Contribuição à discussão sobre o Prêmio Teatro Brasileiro
Há quase dez anos existe a proposta de criação do Prêmio Teatro Brasileiro. Segundo a última versão do projeto, ele pretende “fomentar o desenvolvimento de um teatro que tenha relevância cultural” e “facilitar e estimular o acesso da população ao mesmo”. Movimentações recentes, como a possibilidade de manutenção do mecanismo de renúncia fiscal com alíquota de 100% para viabilizar este prêmio, pedem uma reflexão.
No final da década de noventa, artistas e grupos teatrais paulistanos iniciaram um movimento que impulsionou a discussão de políticas públicas na área da cultura. O Arte contra a Barbárie, já no seu primeiro manifesto, em 1999, afirmava: “a atual política oficial, que transfere a responsabilidade do fomento à produção cultural para a iniciativa privada, mascara a omissão que transforma os órgãos públicos em meros intermediários de negócios.”
Anos mais tarde, no final do governo Lula, o Movimento 27 de Março, em parceria com a Roda do Fomento e o movimento de teatro de grupo da cidade de São Paulo, dizia em carta aberta à sociedade brasileira: "o acúmulo de reflexão realizado durante décadas na área de política cultural, fruto da energia, crítica e sensibilidade de milhares de cidadãs e cidadãos, não se traduziu em ações estruturantes, independentes da lógica de mercado e radicalmente democráticas, como se esperava e como o Brasil precisa."
Passado mais algum tempo, constatamos que a transferência de responsabilidade, e de recursos, da esfera pública para a iniciativa privada, continua sendo a pedra de toque da política cultural brasileira. Como os órgãospúblicos seguem obedecendo o papel de intermediários de negócios, as ações estruturantes reivindicadas não ultrapassaram os estágios preliminares e dormem nas gavetas do executivo e do legislativo. As propostas dos últimos anos, como é o caso do Procultura, projeto de lei que pretende reorganizar a velha Lei Rouanet, ela mesma uma roupa nova para a Lei Sarney (1986), já nasceu prometendo muito menos do que se esperava. E corre o risco de piorar.

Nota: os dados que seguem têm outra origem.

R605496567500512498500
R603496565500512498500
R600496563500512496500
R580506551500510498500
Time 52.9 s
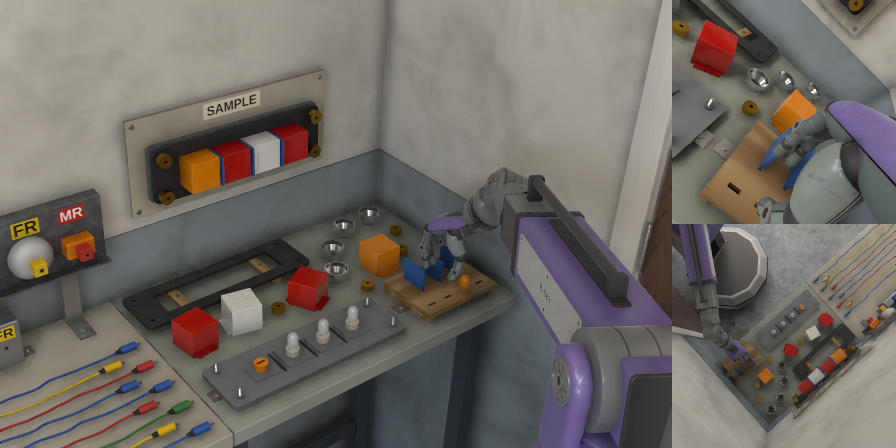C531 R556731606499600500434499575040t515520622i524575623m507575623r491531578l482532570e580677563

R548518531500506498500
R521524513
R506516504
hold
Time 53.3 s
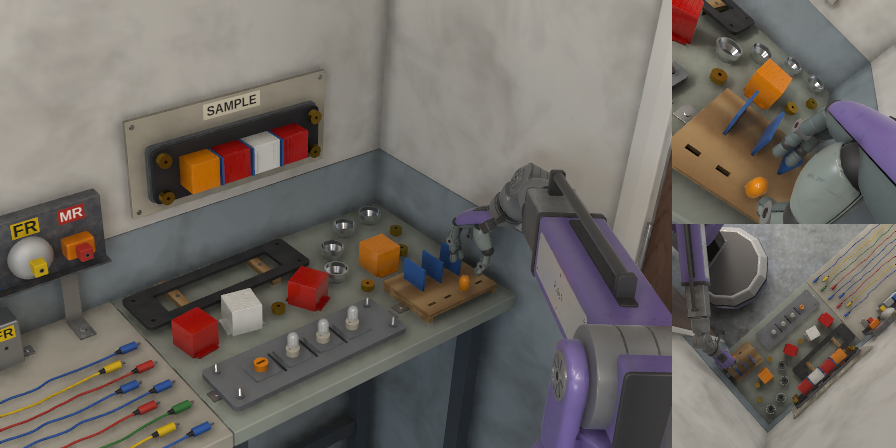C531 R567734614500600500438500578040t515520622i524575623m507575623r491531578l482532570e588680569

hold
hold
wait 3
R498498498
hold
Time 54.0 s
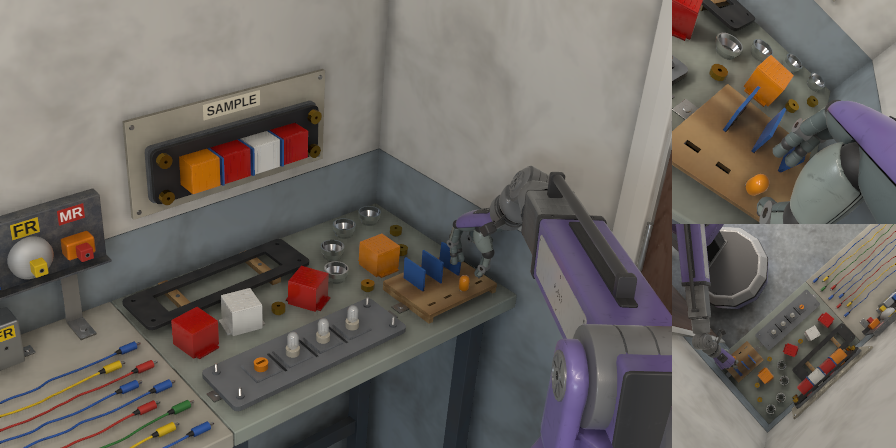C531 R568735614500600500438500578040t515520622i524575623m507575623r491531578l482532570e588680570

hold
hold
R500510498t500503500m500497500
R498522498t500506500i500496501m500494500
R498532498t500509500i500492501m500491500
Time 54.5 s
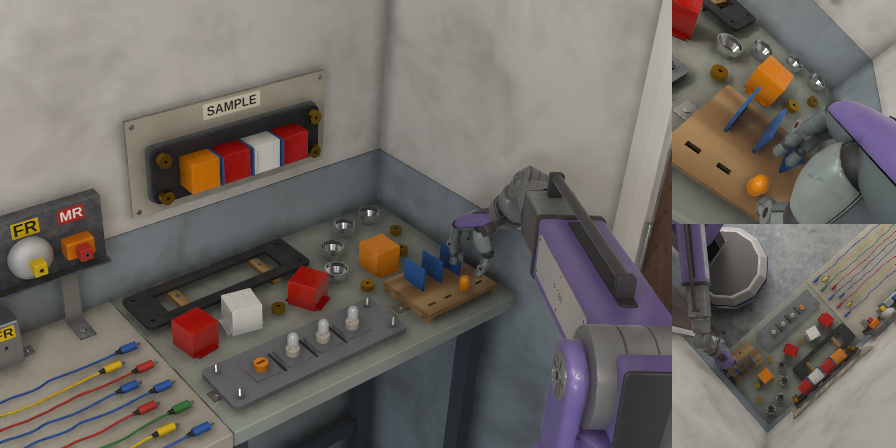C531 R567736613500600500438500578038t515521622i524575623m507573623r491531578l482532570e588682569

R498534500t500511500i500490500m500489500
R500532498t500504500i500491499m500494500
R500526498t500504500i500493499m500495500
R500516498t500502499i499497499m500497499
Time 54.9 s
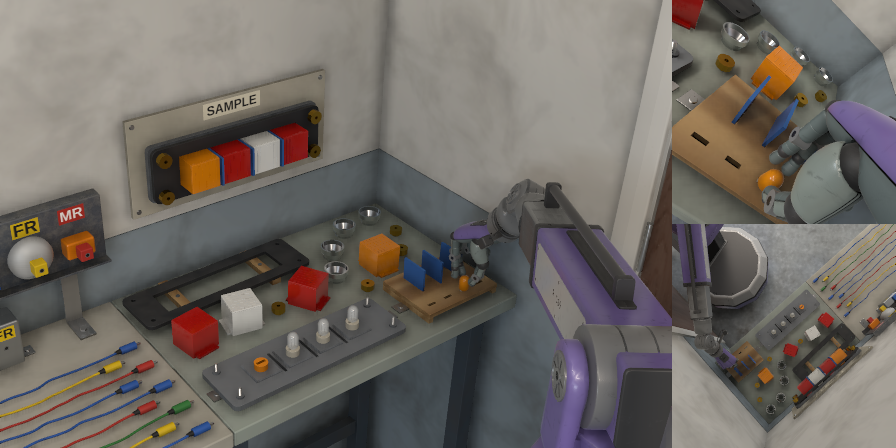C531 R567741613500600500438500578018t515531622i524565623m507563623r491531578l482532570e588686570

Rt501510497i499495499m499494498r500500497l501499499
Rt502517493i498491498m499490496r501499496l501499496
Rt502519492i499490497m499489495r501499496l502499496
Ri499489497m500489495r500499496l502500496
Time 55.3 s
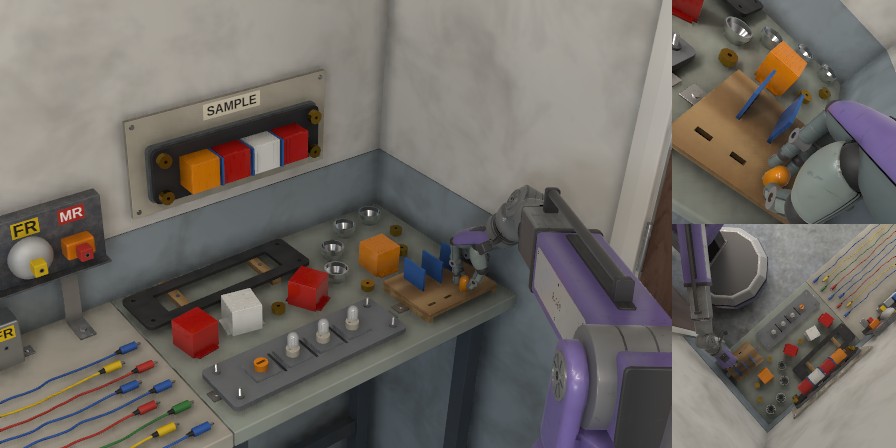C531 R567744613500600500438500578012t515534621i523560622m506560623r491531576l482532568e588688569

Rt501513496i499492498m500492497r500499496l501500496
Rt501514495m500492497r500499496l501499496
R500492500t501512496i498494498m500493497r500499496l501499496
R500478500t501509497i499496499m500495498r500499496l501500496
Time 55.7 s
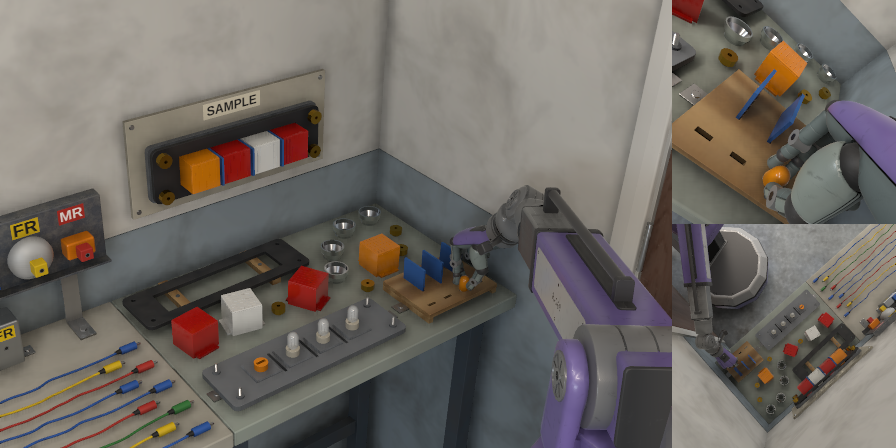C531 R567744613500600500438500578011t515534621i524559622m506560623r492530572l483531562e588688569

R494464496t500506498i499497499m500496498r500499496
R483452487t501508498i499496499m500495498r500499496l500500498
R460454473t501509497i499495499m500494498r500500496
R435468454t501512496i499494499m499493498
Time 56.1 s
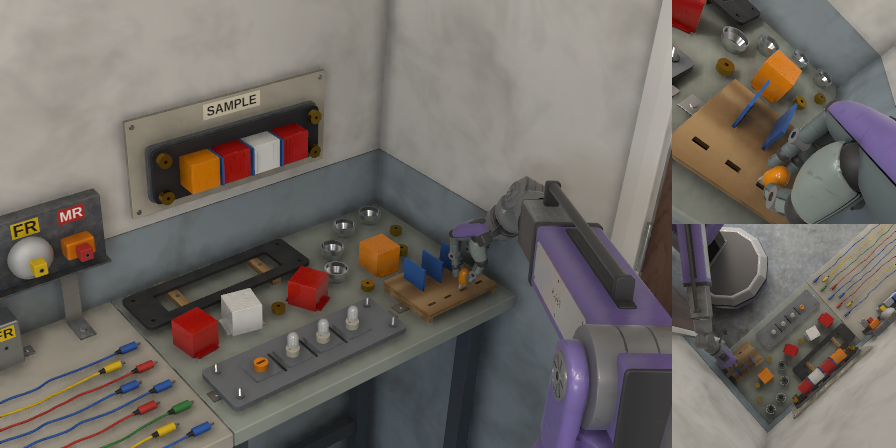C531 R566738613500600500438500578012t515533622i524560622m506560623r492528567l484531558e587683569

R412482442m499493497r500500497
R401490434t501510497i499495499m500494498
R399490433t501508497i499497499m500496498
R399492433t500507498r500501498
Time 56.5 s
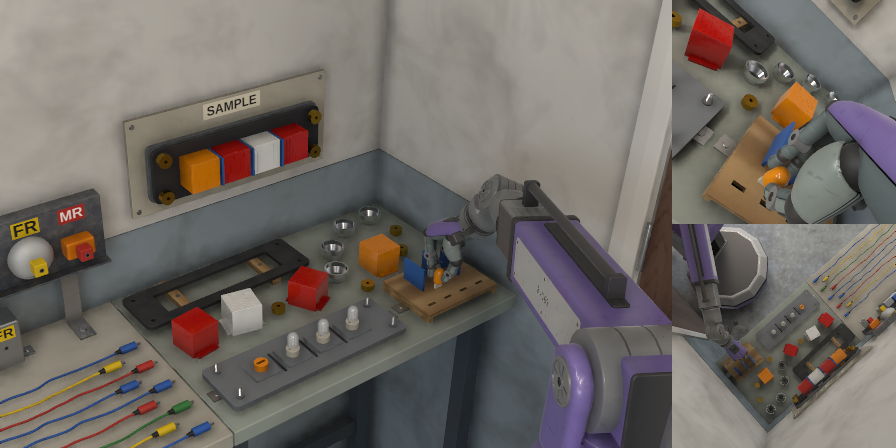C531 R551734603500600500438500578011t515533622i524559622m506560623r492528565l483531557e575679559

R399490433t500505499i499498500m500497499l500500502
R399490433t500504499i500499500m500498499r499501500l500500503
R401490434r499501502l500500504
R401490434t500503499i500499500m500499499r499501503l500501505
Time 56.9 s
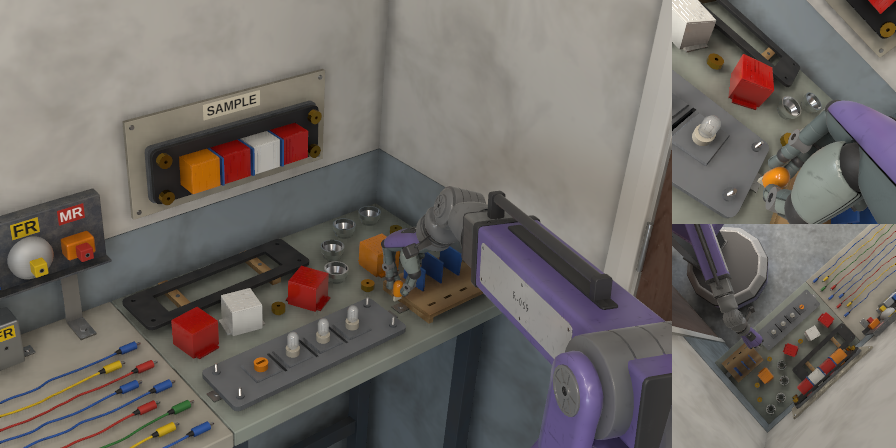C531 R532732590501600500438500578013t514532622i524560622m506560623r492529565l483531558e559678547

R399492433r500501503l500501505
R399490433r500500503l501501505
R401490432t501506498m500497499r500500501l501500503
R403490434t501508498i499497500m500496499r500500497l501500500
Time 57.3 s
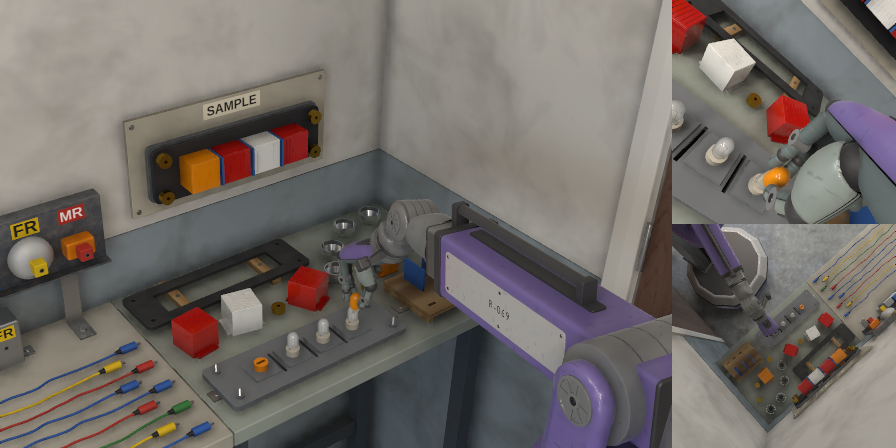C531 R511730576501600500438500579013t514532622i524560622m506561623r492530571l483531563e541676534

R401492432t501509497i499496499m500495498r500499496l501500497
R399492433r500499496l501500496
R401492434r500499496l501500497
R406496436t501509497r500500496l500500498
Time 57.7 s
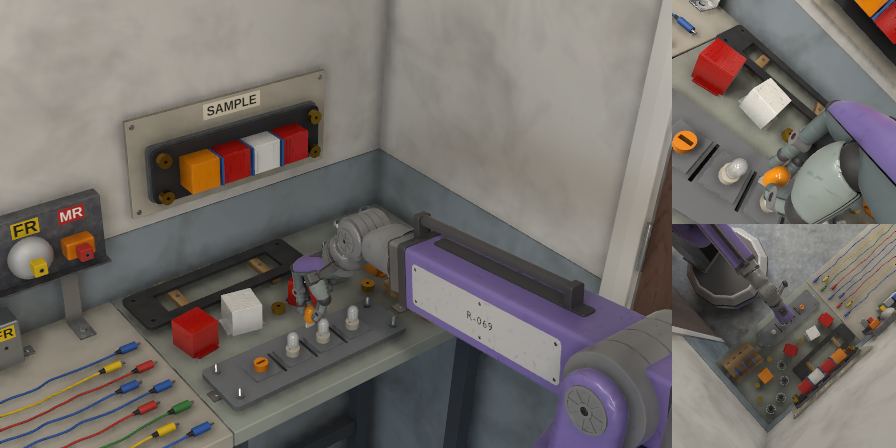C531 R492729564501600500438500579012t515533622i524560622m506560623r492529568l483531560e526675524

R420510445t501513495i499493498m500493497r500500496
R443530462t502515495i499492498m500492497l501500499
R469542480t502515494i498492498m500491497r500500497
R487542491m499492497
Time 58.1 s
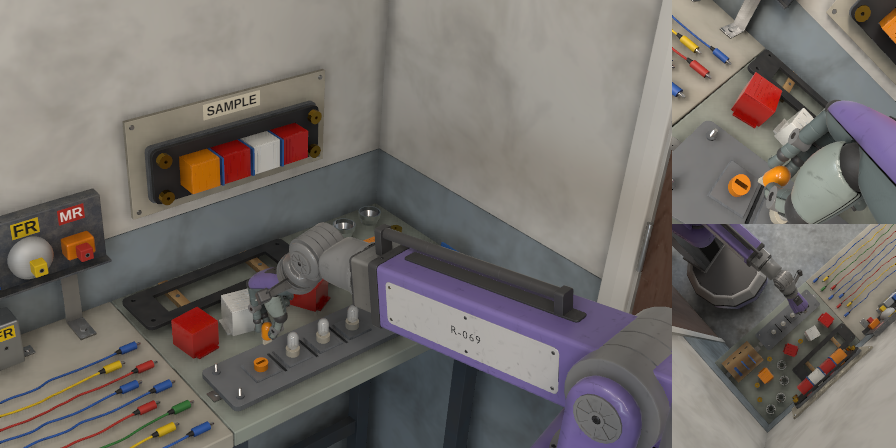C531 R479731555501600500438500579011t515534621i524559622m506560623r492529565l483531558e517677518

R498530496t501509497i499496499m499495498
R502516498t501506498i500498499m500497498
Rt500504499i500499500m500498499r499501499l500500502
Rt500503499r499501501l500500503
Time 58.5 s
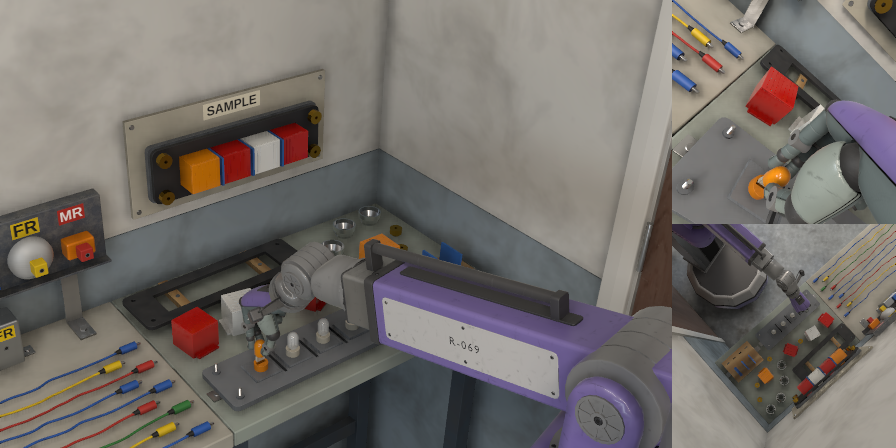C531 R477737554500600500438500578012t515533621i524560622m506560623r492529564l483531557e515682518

Além da manutenção do mecanismo de renúncia fiscal, talvez a maior aberração de política cultural que se tenha notícia abaixo e acima do Equador, o Procultura tem sido alvo de produtores e empresários da cultura que não se satisfazem com o mecanismo de transferência de renda e de submissão do interesse público ao interesse privado. Para eles, a renúcia fiscal de 80% dos valores aplicados em projetos culturais é insuficiente, querem 100%. Nada de novo sob o sol. O grave é que o governo atual, com sua amplíssima base de apoio, parece disposto a aceitar esta e outras condições.
Em função da alegada falta de recursos para investir na arte e na cultura do seu povo, o governo brasileiro e seus interlocutores privilegiados, acenam com propostas mirabolantes. Ora é destinar à cultura recursos advindos das inúmeras loterias que se aproveitam do desejo de melhorar de vida de milhares e milhares de pessoas. Ora é transferir parte dos recursos obtidos com a renúncia fiscal para o Fundo Nacional de Cultura e deste para o Prêmio Teatro Brasileiro.
Esta última ideia revela, além dos equívocos recorrentes no trato da coisa pública, uma peculiar desfaçatez. Agora não apenas pede-se que aceitemos a renúncia fiscal, mas que torçamos para que ela dê certo, já que sairia de uma pequena parte dos seus recursos, o dinheiro para a implementação democrática, através de editais e programas, das ações estruturantes que defendemos há muito tempo, como o Prêmio Teatro Brasileiro.
É esta a situação que vivemos. No lugar de investimento direto e transparente em arte e cultura, ganham lugar os arranjos viciados e as medidas paliativas que invocam o bom-senso, a conhecida "política do possível", ou das migalhas.
Nós, que reivindicamos a clareza política do Arte Contra a Barbárie e do Movimento 27 de Março, não temos o direito de ser tímidos ou venais. É preciso aprovar o Programa Prêmio Teatro Brasileiro, nos moldes do Programa de Fomento ao Teatro para a cidade de São Paulo, com dotação orçamentária própria e critérios de funcionamento definidos em lei específica. O programa que defendemos não deve estar vinculado ao Fundo Nacional de Cultura e tampouco a qualquer mecanismo de renúncia fiscal. Ele deve servir, portanto, como paradigma de uma outra políticia cultural.
Se nossas propostas não se concretizarem amanhã, ou mesmo depois de amanhã, pelo menos teremos a dignidade de deixar para as gerações futuras algumas pistas do bom combate.
São Paulo, outubro de 2011.
Buraco do Oráculo, Companhia Ocamorana, Grupo Teatral Parlendas, Kiwi Companhia de Teatro.
Este texto está aberto a contribuições!